One Cause of High Medical Malpractice Insurance Premiums

Tuesday, September 7th, 2010

Over the years, Americans have become used to the constant cry of proponents of tort “reform”:  medical malpractice insurance premiums are too high, they are driving the increase in medical costs, and our society thus must punish medical malpractice attorneys and deny justice to their clients to protect doctors and the public.  At first blush, it is an appealing argument – or would be, if it were true.

Our Chicago medical malpractice attorneys, however, have argued for a long time that so-called “greedy lawyers” and their clients, patients who have suffered injury or death due to the negligence of a physician or hospital, are not to blame for increased health care costs.  It is simply unjust to argue that someone who has suffered serious injury, disability, or even death due to the wrongful conduct of a careless physician should not be compensated for that injury.  Instead, we have argued, physicians, hospitals, medical boards and organizations, and medical regulatory bodies should look to themselves for the source of high malpractice insurance premiums.

Now, a new study by the University of Michigan Health System, Brigham and Women’s Hospital of Boston (funded by the Blue Cross Blue Shield of Michigan Foundation and published in the Annals of Internal Medicine) shows that we have been right all along.  Not only could incidents of medical malpractice – and thus medical malpractice insurance premiums – be reduced if physicians and hospitals took greater care and put better procedures in place to prevent accidents, but we now also know that medical malpractice claims can be greatly reduced by appropriate conduct on the part of doctors and hospitals after the malpractice has occurred.

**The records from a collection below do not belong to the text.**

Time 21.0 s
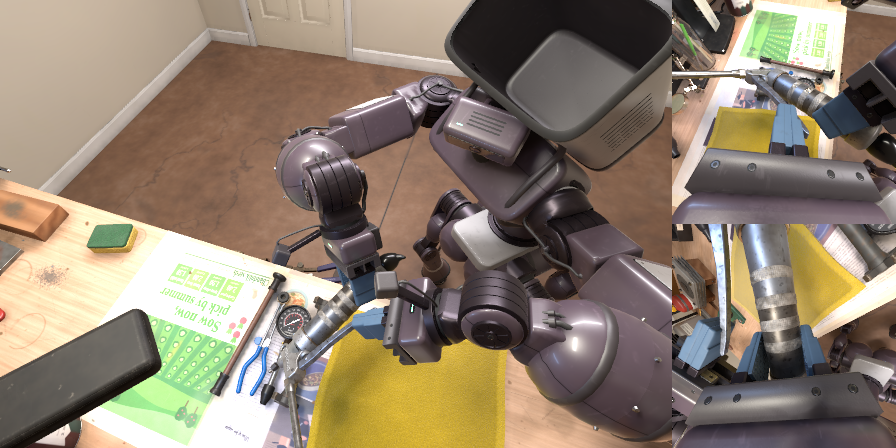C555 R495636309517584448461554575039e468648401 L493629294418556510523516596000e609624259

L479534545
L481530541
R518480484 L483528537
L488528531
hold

The study, which began in 2001 and ran through 2007, looked at the effects of the simple expedient of respectful, responsible conduct after a medical mistake had occurred.  Each time a medical error occurred, whether it came to the attention of staff via voluntary reporting or patient complaint, health workers were encouraged to take a few simple steps:

•    tell the patient and/or his family that the error had occurred;
•    tell the patient and/or his family how the error was made and who made it;
•    tell the patient and/or his family what was being done to prevent the error from occurring again;
•    apologize sincerely to the patient and/or his family; and
•    offer to fairly compensate the patient and/or his family.

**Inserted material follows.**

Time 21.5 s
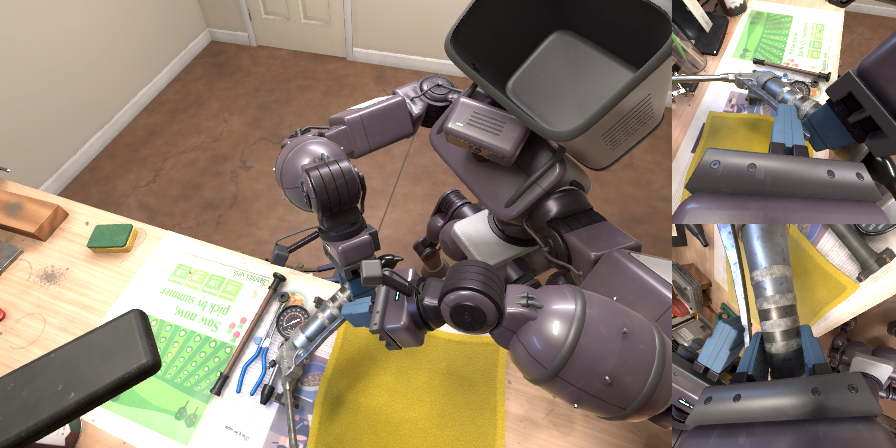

To most people, these simple steps seem quite obvious – these are things that we would like to believe that responsible professionals would do on their own.  Unfortunately, our Chicago medical malpractice attorneys are experienced enough to know that these steps are seldom taken, because physicians, hospitals, and insurers feel that admitting what has occurred only leaves them vulnerable to suits by the victims of their negligence.

That is what makes the University of Michigan study truly groundbreaking.

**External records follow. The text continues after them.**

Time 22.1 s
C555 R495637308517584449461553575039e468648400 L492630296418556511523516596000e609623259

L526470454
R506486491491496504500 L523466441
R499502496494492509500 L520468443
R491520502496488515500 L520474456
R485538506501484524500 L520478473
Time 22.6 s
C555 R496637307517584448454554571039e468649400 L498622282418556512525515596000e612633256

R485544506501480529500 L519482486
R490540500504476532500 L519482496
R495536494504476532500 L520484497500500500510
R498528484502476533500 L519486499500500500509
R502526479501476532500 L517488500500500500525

And the results speak for themselves.  When healthcare workers followed these simple protocols, all areas of risk management improved.  There were half as many medical malpractice lawsuits, nearly thirty percent fewer compensation claims, disputes were resolved faster, and legal costs were reduced.  Even the overall amount paid in compensation to victims went down by an astounding sixty percent:  that’s right, in spite of the offers to pay voluntarily and the admissions of fault.

We at Passen Law Group are unsurprised by these findings.  Most victims of medical malpractice do not want to sue, they simply want to receive just compensation for the harm that was done to them.  For some, especially those who are well insured and whose injuries were not permanent or were comparatively minor, it is not about compensation at all, but about receiving an apology for the ordeal they were subjected to, and ensuring that others will not have to suffer in the same way.

When doctors, hospitals, and other healthcare providers stonewall victims and their families in the name of “defensive strategy,” “risk management,” or simple self-preservation, patients become angry, are forced to sue, and costs escalate.  Our Chicago medical malpractice attorneys applaud the University of Michigan Health System, Brigham and Women’s Hospital of Boston not only for doing the right things to reduce medical malpractice claims, but also for simply doing the right thing.

For a free consultation with an experienced Chicago medical malpractice lawyer at Passen Law Group, call us at (312) 527-4500.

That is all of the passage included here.